Klegg paused. “Can you come early, say two?”

“How come?”

“Not over the phone.”

Macklin watched the fat woman cashier make change for a customer. “What's it going to be this time, a bomb? Or is that too run-of-the-mill?”

“For Christ's sake, Macklin!”

“Two o'clock.” He broke the connection.

He was there at one. The stairwell still smelled of burning trash and the fireproof paneling was scorched and bowed slightly outward. He climbed the three flights with his gun in his hand, making sure the hallway was deserted before he put away the weapon and swung the door wide.

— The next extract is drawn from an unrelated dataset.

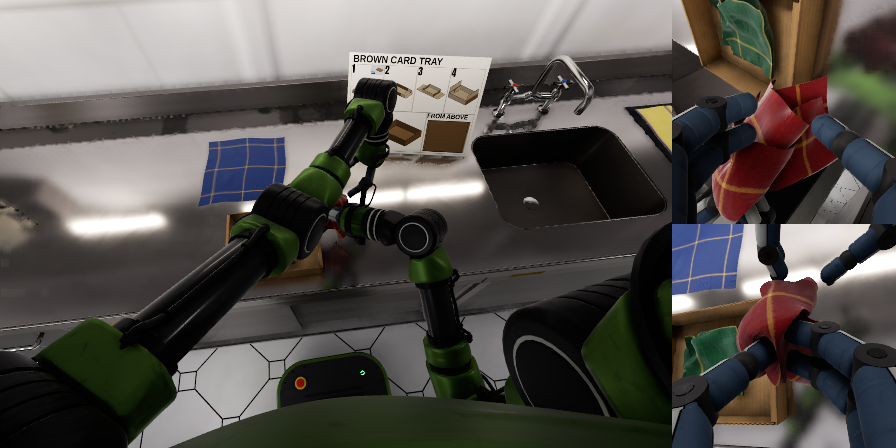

Klegg was out to lunch. His secretary, a trim woman of forty with tawny hair caught with combs behind her ears and a white ruffled blouse under a tailored tan jacket, told Macklin he could go into his office and wait. Her face betrayed no memory of the commotion surrounding the killer's last visit. He let himself into the sanctum.

“Mr. Macklin.”

He tore the .38 out from under his sport coat. A black man with a graying fringe was sitting behind the lawyer's desk with his hands flat on top. He had gray eyes and wore a suit that fit him well.

“Put it up.”

This was a different voice. Macklin shifted his attention slightly left, to a revolver of the same make and caliber in a fat hand belonging to a broad man wearing a yellow sport coat in need of a press. His face was flat and pockmarked and he wore his red hair in a bowl cut.

Macklin said, “Uh-uh.”

The man behind the desk lifted one of his hands, palming a leather badge folder. “I'm Inspector Pontier. That's Sergeant Lovelady, my partner. When Klegg made the appointment for two I said to the sergeant you'd be here at one. We've been waiting since noon. This is why your city income tax is so high. I don't guess you have a permit for that gun.”

Macklin said nothing. He and Lovelady watched each other. The sergeant's eyes might have been two more pits with paint on them.

The black man gestured with the folder before putting it away. His partner hesitated, then elevated his barrel. Macklin kept his level.

“You First,” Pontier said. “It's a game most of us quit playing after we get our first hard-on. The cops and robbers business is just grown-up kid stuff. It's okay, Sergeant. Mr. Macklin is a professional. He doesn't shoot police officers.”

After a space the sergeant returned his weapon to a clip under his left arm. Macklin hung on another moment before he started to feel silly, like the only person with his clothes on in a nudist camp, and leathered his own. Pontier spoke again.